O acordo é gerido pelo Banco do Brasil e Caixa Econômica Federal, que já abriram canais de negociação.

### Quem ganha com o acordo

Segundo o Ministério da Agricultura, cerca de 1,2 milhão de produtores podem ser beneficiados. A maior parte está no Nordeste, onde a seca dos últimos anos comprometeu safras. O acordo também vale para produtores do Sul, afetados por chuvas excessivas.

Alcolumbre destacou que o texto final foi construído com diálogo. "Nós ouvimos os bancos, os produtores e o governo. O resultado é equilibrado." A declaração ecoa o sentimento de entidades como a CNA (Confederação da Agricultura e Pecuária), que classificou o acordo como "histórico" renegociação de dívidas rurais 2026.

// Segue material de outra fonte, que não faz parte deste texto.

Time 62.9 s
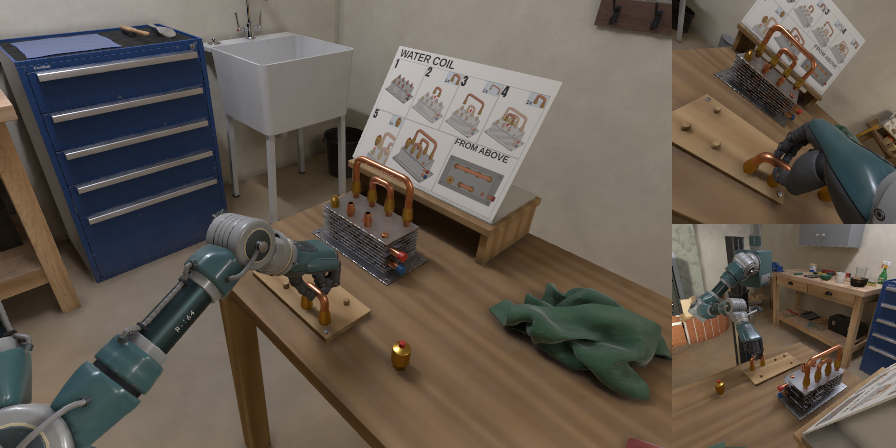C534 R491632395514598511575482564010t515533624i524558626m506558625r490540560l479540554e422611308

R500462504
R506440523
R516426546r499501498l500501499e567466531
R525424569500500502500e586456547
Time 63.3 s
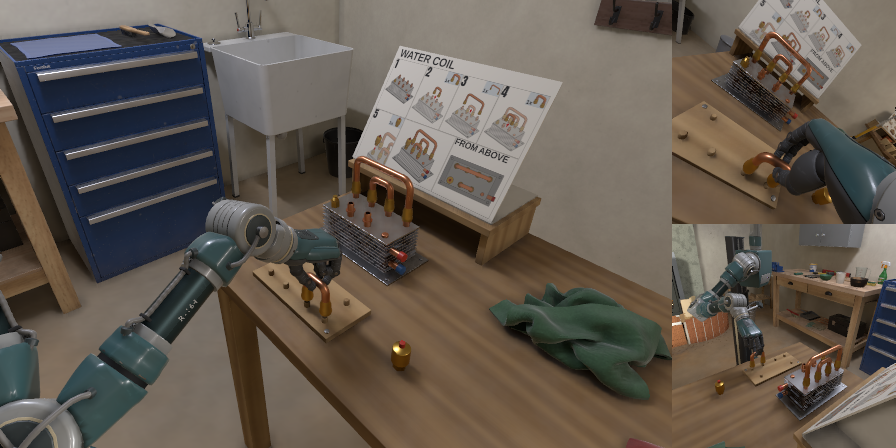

### Críticas e contrapontos

Nem todo mundo aplaudiu. Especialistas em contas públicas alertam que o alongamento de prazos pode pressionar o orçamento de 2027. O senador Randolfe Rodrigues (Rede-AP) votou contra, argumentando que o texto "abre brecha para caloteiros".

Alcolumbre respondeu: "Nós não estamos perdoando dívida, estamos dando prazo. O produtor paga, mas com condições para não quebrar." Dados do Banco Central indicam que o estoque de crédito rural com atraso acima de 90 dias caiu 15% após o anúncio do acordo (BC, maio/2026).

### O que muda na prática

Para o produtor, o principal ganho é a redução da pressão imediata. Em vez de ter a terra penhorada, ele pode continuar produzindo. Para a economia, evita-se um colapso no agronegócio, que responde por cerca de 25% do PIB.

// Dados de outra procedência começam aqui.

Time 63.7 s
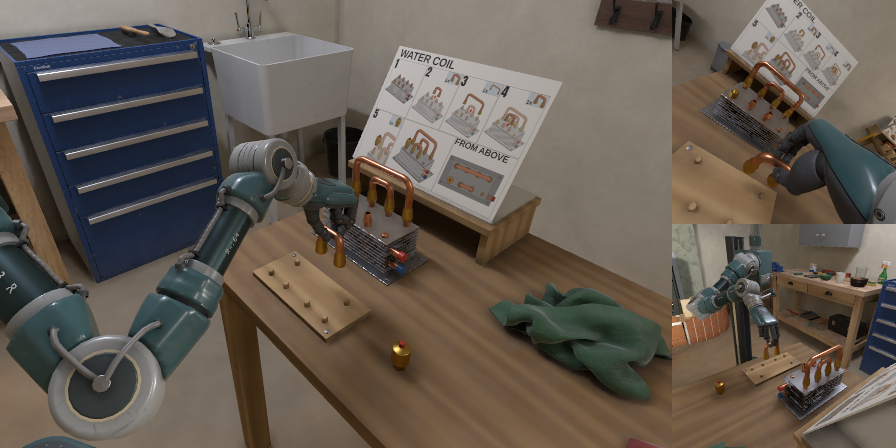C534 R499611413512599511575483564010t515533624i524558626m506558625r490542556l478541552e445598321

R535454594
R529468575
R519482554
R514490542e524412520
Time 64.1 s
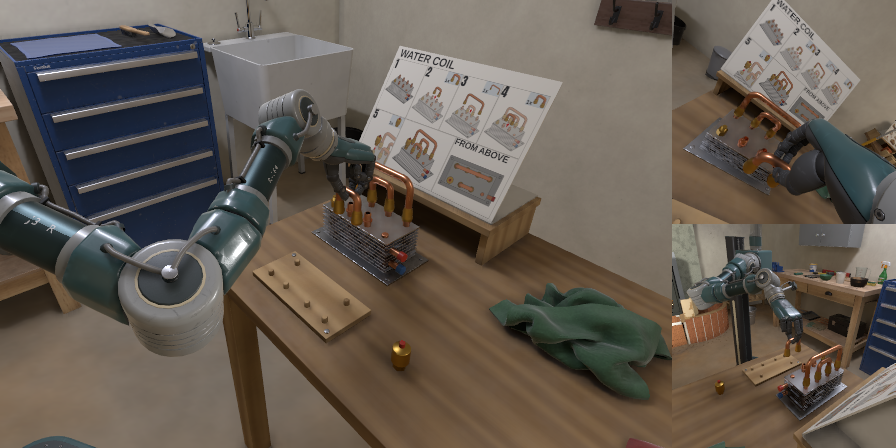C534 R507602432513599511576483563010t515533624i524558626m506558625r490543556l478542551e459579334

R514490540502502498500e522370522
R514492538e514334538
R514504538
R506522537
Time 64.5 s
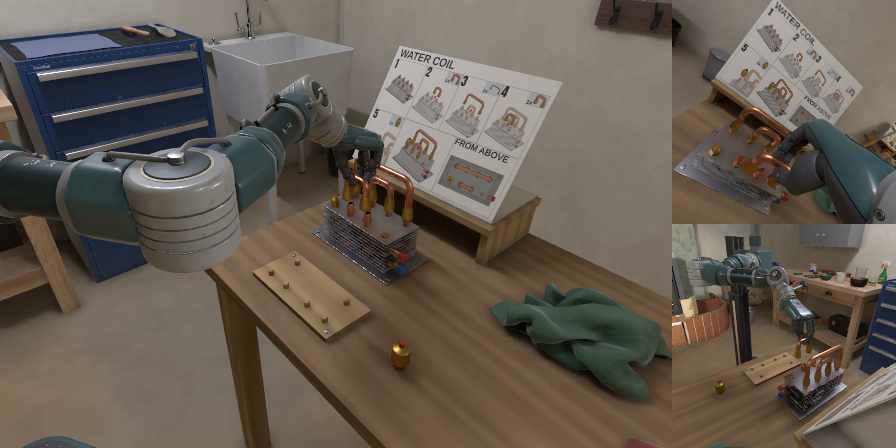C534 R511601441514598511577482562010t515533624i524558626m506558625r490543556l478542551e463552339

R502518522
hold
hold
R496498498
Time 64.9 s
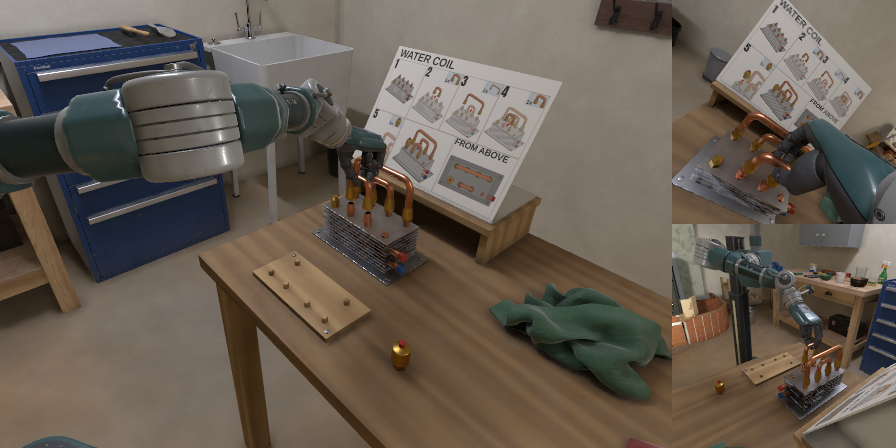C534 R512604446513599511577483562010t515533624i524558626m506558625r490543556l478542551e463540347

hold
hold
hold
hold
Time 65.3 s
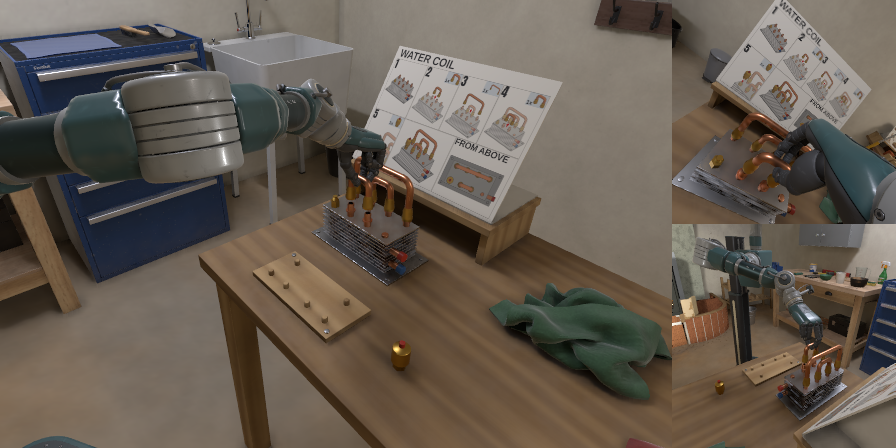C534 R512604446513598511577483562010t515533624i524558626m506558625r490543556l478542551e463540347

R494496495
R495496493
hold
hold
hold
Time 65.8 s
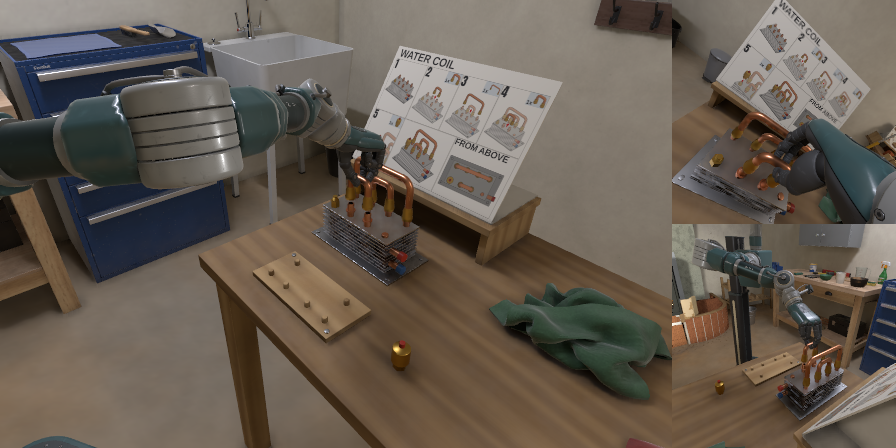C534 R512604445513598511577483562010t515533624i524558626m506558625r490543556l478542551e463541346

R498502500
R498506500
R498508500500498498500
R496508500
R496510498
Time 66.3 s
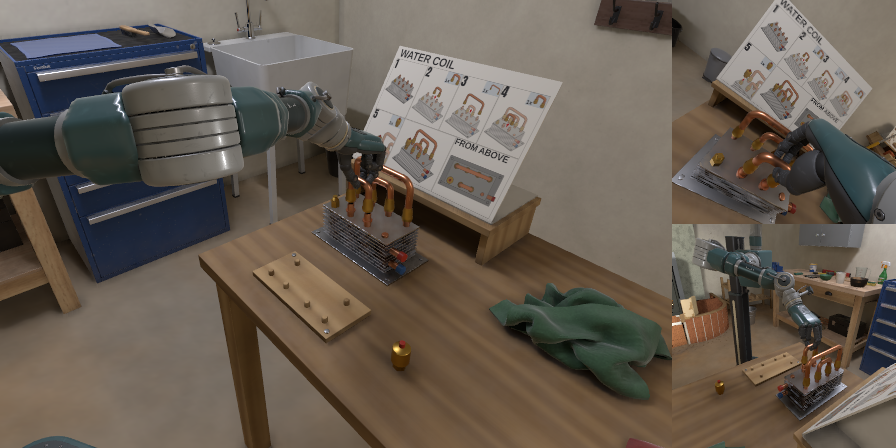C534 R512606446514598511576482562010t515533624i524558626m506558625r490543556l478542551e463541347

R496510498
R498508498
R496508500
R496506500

"Nós estamos falando de segurança jurídica", disse Alcolumbre. "O produtor precisa saber que, se houver crise, o Estado não vai virar as costas." A fala do senador reflete a aposta do governo em manter o agronegócio como motor da economia.

### Perguntas Frequentes

### O que Davi Alcolumbre disse sobre o acordo de dívidas rurais?

Ele afirmou que "foi o melhor para o país", destacando que a medida evita execuções e mantém produtores no campo.

### Quem pode aderir ao acordo de dívidas rurais?

Agricultores familiares (Pronaf), médios produtores (Pronamp) e demais pessoas físicas e jurídicas com dívidas vencidas até 2024 e perda de renda comprovada.

### Quais os prazos do acordo?

Até 15 anos para pagamento, com 2 anos de carência e descontos de até 40% sobre multas e juros.

### O acordo tem impacto fiscal?

Sim, o alongamento de prazos pode pressionar o orçamento, mas o governo argumenta que o custo é menor do que o colapso do setor.

### Como aderir ao acordo?

Basta procurar o Banco do Brasil ou a Caixa Econômica Federal com documentos que comprovem a dívida e a perda de renda.